While walking home from work the other day, I ran into someone I hadn't seen in a year. Once upon a time she was a neighbour in the first apartment I lived in after moving to Saskatoon. We were quick friends that initially bonded in anger over our slumlord's questionable – often illegal – practices, but then came to realize how similar our upbringing and personalities were ("only children" tend to be a breed apart).
"Deborah - where have you been?" she asked. "I was literally just thinking about you, wondering what you were up to!"
After telling her about my father's unexpected diagnosis, decline and much too early death, she related her own story of losing her mother. Every emotion, every circumstance I've been going through a new commonality between us.
It's funny how life works.
How just the right people seem to enter one's life at just the right time.

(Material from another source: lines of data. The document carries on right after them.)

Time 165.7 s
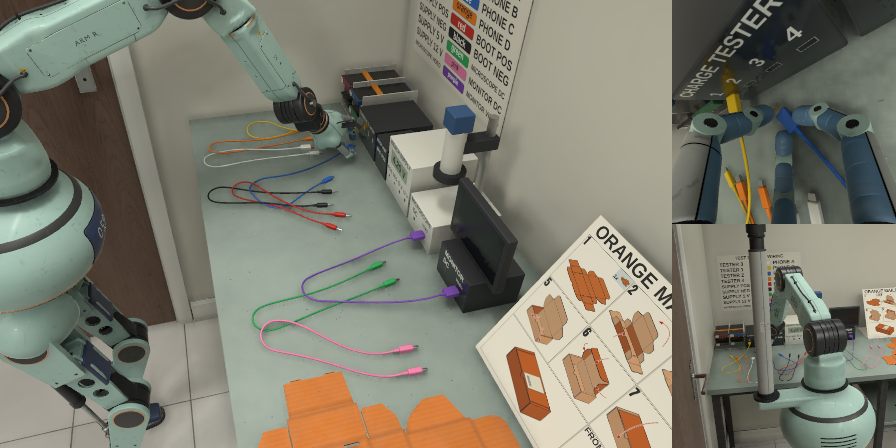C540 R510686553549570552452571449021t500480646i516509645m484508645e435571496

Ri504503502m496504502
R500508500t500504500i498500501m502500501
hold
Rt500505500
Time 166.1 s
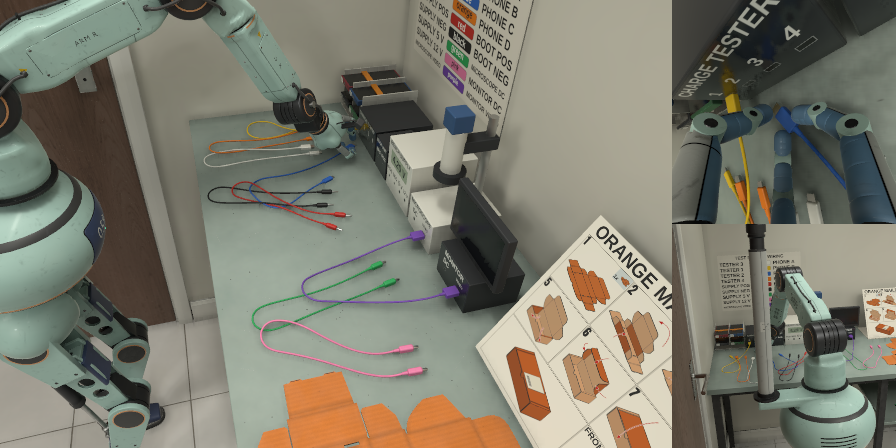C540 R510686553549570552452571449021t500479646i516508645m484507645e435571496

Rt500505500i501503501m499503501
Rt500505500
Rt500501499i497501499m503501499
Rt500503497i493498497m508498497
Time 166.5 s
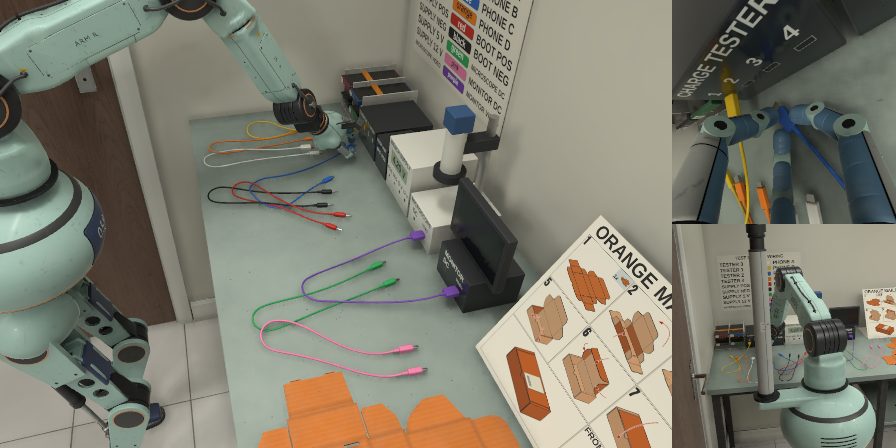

There's more to this existence than simple happenstance. There has to be. Coincidence could not possibly be so perfectly, intricately, wondrously orchestrated. Another friend explained it as such: "our souls all have something to learn in this lifetime. Different people help us achieve it…if we open ourselves to the possibility."
No matter how dark my mood or dour my outlook, I've constantly been reminded that I am not alone. These feelings may hold their own validity but they are finite. Under a rock, around the corner or within the fire lies the resolution the soul seeks, unveiled by both angels and devils alike.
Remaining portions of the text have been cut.